虽然我不是中医,但是这种行为,就是再给中医抹黑,我都替杨主任你难受。
作为中医界的前辈,你应该主动的站出来,你应该去痛斥他,让他知道事情的严重性,要让他深刻的认识到自己的错误。
这样吧,杨主任,正好明天早上有个会,咱们不是都要参加嘛。到时候你就把这个事情提出来,让领导也好好听听,怎么样?
要是你不好意思说,我来替你说。

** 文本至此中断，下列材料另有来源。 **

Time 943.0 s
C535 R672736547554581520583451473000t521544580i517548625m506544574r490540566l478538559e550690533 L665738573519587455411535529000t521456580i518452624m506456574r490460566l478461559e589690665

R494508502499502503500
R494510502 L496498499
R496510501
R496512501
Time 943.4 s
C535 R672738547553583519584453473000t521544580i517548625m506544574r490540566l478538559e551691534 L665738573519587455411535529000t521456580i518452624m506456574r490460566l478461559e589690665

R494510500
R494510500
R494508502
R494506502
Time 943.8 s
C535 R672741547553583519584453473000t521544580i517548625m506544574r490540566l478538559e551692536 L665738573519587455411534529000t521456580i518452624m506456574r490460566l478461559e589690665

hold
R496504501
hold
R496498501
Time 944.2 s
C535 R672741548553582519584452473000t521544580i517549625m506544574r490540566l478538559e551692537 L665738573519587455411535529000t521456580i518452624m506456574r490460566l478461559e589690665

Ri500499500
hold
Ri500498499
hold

”
牛主任轻轻笑了一下。
熨斗扇点热气,这方法是古怪,但是你要给人家扣个迷信的帽子,呵呵,疯了不成?
而且这也只是才过了三天而已,就这么急不可耐的到处宣扬,说人家的治疗手段没效果,这也太不稳重了。
再说了,杜衡来医院也才两个多月三个月而已,可是中医内科现在的接诊量,在整个中医系的科室中,翻了好几番,重新成为第一名不说,数量几乎是第二名中医心肺科的两倍。
而杜衡本身的急诊量,又是他们科室的第一。
而且人家现在不光接诊量高,好评率也是首屈一指,收治转换率还是中医科室的第一。
可他老杨带领的新科室,这都半年的时间过去了,在整个医院的科室中,依旧是垫底的存在,分给他的病床,听说这个月都被中医内科快借完了。

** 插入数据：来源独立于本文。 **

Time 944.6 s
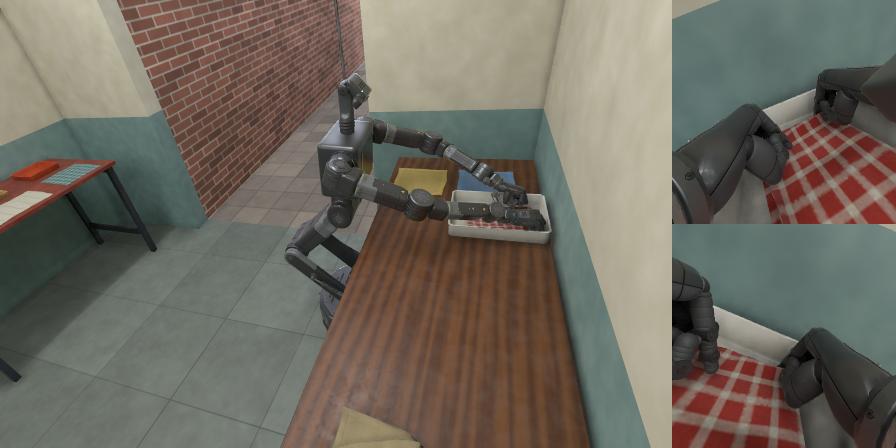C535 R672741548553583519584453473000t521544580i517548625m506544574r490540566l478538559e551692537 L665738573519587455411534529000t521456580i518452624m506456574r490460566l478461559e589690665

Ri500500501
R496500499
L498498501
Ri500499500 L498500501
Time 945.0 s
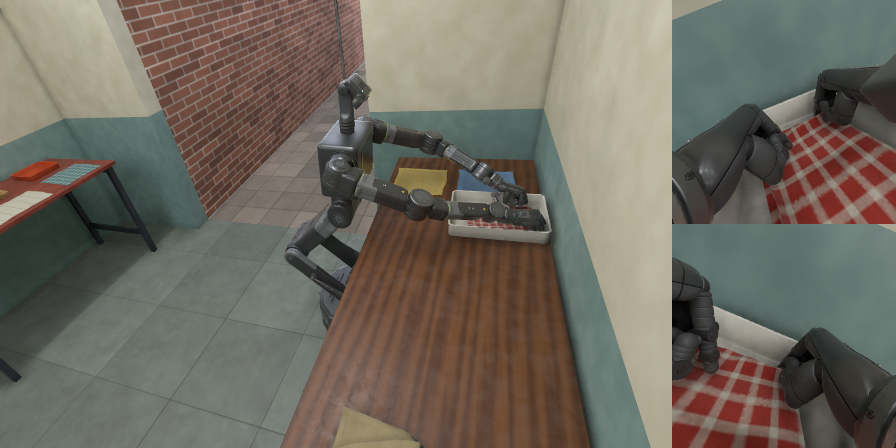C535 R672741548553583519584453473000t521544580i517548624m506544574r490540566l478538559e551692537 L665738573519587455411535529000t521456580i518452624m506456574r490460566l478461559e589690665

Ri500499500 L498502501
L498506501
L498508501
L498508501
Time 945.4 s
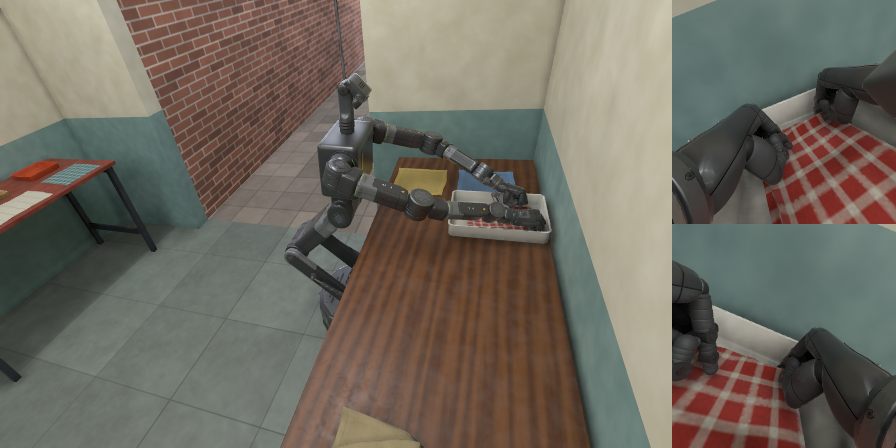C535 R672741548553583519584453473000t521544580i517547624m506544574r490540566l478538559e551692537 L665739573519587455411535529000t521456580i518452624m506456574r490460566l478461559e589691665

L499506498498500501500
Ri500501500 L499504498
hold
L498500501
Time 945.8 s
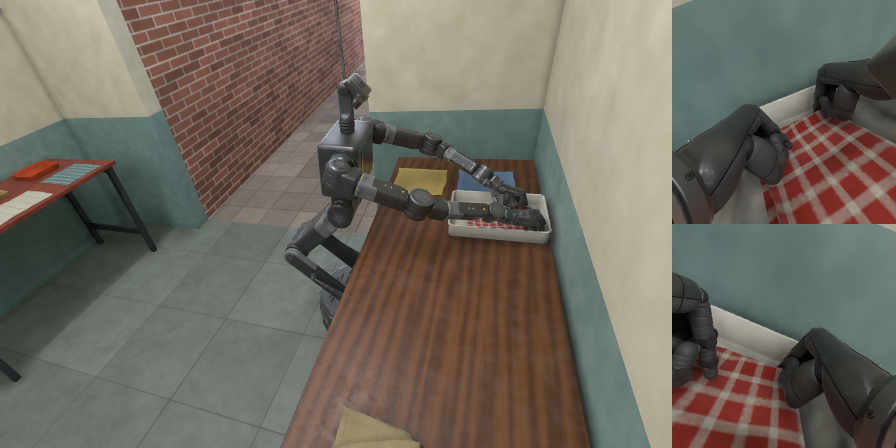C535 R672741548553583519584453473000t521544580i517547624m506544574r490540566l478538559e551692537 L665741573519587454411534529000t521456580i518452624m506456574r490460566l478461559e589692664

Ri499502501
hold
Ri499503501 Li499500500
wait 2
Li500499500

就这种情况,他还敢把杜衡拉出来批斗,也不知道他是怎么想的。
不过既然他现在想冒头,那就给他个机会,倒是要看看,他敢不敢出这个头?
杨主任咽了口口水。
他是要整杜衡,要不然他都要成医院的笑话了。
要是再任由杜衡这么发展下去,自己这个科室,可能就会成为医院历史上,最短命的科室。
这要是重新被中医内科给收编了,他这张老脸往哪放?
真要到了那时候,自己跳楼都找不到好地方。
所以,搞杜衡是一定要进行的事情。
但是他不想自己出面,自己也不能出面,没办法出面的。
他想坏了杜衡的名声,让别人出面谴责,他能坐收渔翁之利,但就是没想到,两句话的功夫,被肾病科的牛主任给架上了。
还有,你说就你说,你替我说是个什么意思?
就杜衡现在在医院里的情况,别说是拿个熨斗给人治病,就是真的拿两张黄纸给患者治病,医院领导都会说这是在给病人做心里暗示,理由都不带让杜衡找的。
自己出面?
疯了不成?
自己只是学东西慢,又不是真的傻。
牛主任看着一脸便秘样的杨主任,心里就是一阵舒爽。
正好自己手头又来了个难缠的病,趁着这个机会,倒是又能找杜衡试一试了。
“杨主任,事情就这么说定了,咱们一定要维护发展不易的中医事业。”牛主任不想再废话了,一锤定音之后转身就走,丝毫不给杨主任找补的机会。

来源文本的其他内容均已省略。